Sir Arthur Wallace, el famoso naturalista que le pisó los talones a Darwin con la teoría de la evolución por medio de selección natural, fue el primer científico en notar que, así como no se repetían los tonos de estas islas, tampoco lo hacían su fauna y flora correspondientes. Por ello trazó un vector imaginario: la línea de Wallace, raya biogeográfica que pasa entre Bali y Lombok y que divide a los animales del Pacífico Sur en dos grandes grupos. Al este: marsupiales, reptiles gigantes y zorros voladores. Al oeste: primates, elefantes enanos y ranas voladoras.

No hace falta mencionar que Komodo y su isla vecina Rinca, únicas moradas conocidas de dragones en el planeta, se localizan del lado de los reptiles gigantes. Son parajes agrestes y áridos. A primer instancia, poco hospitalarios. El calor rebasa los 40 grados a la sombra y la vegetación es ruda. El dosel forestal está rematado por árboles de algodón, ceibas espinosas y palmas. Desde las copas llega el altisonante escándalo de las cacatúas y sobre el sustrato de hojas secas abundan las cobras escupidoras.
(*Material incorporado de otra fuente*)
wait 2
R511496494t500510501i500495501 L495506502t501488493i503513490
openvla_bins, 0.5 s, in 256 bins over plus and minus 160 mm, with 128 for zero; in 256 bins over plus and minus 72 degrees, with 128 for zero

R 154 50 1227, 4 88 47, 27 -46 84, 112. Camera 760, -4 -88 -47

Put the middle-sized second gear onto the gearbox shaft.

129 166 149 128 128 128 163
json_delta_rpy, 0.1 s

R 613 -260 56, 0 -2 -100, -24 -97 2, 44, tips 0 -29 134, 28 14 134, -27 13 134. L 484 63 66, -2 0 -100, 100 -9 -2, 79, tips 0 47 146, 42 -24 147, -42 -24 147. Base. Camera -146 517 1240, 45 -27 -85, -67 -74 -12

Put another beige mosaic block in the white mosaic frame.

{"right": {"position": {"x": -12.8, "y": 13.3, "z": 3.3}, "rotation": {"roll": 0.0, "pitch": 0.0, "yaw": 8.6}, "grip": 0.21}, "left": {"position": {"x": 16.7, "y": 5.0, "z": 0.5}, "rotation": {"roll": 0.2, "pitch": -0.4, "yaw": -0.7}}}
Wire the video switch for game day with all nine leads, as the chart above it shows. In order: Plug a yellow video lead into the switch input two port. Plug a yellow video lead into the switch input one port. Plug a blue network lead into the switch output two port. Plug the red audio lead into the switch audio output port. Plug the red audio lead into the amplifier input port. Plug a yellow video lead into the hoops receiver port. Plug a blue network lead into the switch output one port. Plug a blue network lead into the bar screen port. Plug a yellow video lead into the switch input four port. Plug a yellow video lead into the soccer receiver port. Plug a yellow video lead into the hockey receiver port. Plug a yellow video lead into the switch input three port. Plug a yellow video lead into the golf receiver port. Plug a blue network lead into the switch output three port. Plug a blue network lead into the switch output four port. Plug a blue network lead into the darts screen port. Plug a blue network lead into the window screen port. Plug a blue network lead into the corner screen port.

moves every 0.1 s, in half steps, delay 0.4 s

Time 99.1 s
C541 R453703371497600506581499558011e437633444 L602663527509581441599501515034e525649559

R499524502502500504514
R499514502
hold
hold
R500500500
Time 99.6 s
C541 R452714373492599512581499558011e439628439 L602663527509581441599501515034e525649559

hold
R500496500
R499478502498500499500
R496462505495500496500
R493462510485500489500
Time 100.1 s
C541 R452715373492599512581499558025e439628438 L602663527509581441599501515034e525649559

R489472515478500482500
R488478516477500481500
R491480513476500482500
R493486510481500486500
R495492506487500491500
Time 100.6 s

Entre las sombras se adivinan venados, búfalos de agua y jabalíes. Al descubrirlos furtivamente entre los matorrales y atestiguar el sobresalto que destella en su mirada, el primer pensamiento que se tiene es que quizás su preocupación se deba a nuestra interrupción. Pero no nos equivoquemos. La presencia humana les tiene completamente sin cuidado. Los rumiantes están en alerta perpetua, con los músculos tensos y los sentidos atentos, por otro motivo.

El pavor que se adivina en estas miradas esquivas se debe a que, aquí, el depredador supremo es una fiera casi mitológica. Una bestia arcaica con garras felinas, lengua bífida, piel achaquirada y aliento venenoso. El lagarto viviente más grande que existe. Este es el reino del Varanus komodoensis, un mundo antiguo en el que aún perdura la ley de los dinosaurios. En este sitio los reptiles coronan la cadena alimenticia y, siendo que los dragones son particularmente voraces, absolutamente todos en la maleza les tienen pánico.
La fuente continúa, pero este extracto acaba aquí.